La ville et le livre: existe-t-il des objets infinis ?

Un livre, évidemment, n’est pas une ville, à moins qu’il en soit une.

Tous deux sont des masses de temps coexistant dans l’espace. Des nasses de temps, consistantes et persistantes. Des nappes de temps, tassées, tissées. Des phases, des phrases, mais toujours des « plus que plans ». Car jamais ville ou livre ne se résumeront sans perte au plat quadrillage d’un plan. La foule des passes et des passages inonde, innerve et déborde toute carte. C’est par la prolifération des plans qu’un objet se trouve prolixe au point  d’être infini. Par circonvolution. Une chose est portée à l’infini quand chacun peut y entrer et y tourner comme dans un cerveau. L’inépuisable, en un sens, est une fête. Chaque dé, pour la patience, est aussi grand qu’internet. C’est pourquoi je parie que Dieu joue aux dés, un peu comme il doit lire nos villes : avec une certaine envie.

Je parie que Dieu, s’il avait eu le choix, aurait été un lecteur, ou un promeneur.

32 réflexions sur “La ville et le livre: existe-t-il des objets infinis ?
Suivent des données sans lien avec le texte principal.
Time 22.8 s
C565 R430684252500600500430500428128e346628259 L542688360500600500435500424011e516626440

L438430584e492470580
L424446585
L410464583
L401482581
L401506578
  1. Vous aimez donc lire et vous promener!🙂

    Le titre a de suite titillé ma curiosité. Après votre phrase: citation de votre article: « c’est par la prolifération des plans qu’un objet se trouve prolixe au point d’être infini », je me suis précipitée pour commenter mais … il m’a semblé que premièrement terminer de lire votre article était « raisonnable ». Depuis, je ne sais plus ce que je souhaitais dire! Ha si,évidement, je souhaitais parler « mon » livre, évidement! Celui qui est infini, et qui comme vous le dites si bien, ne peux se « vivre », dont on ne peut se délecter et en voir quelques unes de ses facette au travers d’un plan … Vous pariez beaucoup de chose à propos de Dieu! De mon coté, je pense que nos villes fassent envie à Dieu. J’imagine bien que vous provoquiez un peu les réactions de vos lecteurs!🙂 J’aime mieux votre autre « réponse », je vous cite: La foule des passes et des passages inonde, innerve et déborde toute carte, bien que j’avoue la comprendre « instinctivement » car je ne suis pas habituée à l’utilisation d’innerve, Après avoir lu la fin, (les dès), je me suis représentée des cartes à jouer. Votre phrase en elle-même est infinie à lire, infinie en suggestions directes et indirectes (délibérées, ou/et à la guise du lecteur) ….. vous ouvrez de grandes portes ………….aussi, je relèverais votre pari, pour croire que Dieu regarde nos villes avec une infinité de « regards » … mais pas celui de l’envie! Quand à Dieu qui n’a pas le choix ….. je vous écrirais bien un chapitre entier en commentaire!!!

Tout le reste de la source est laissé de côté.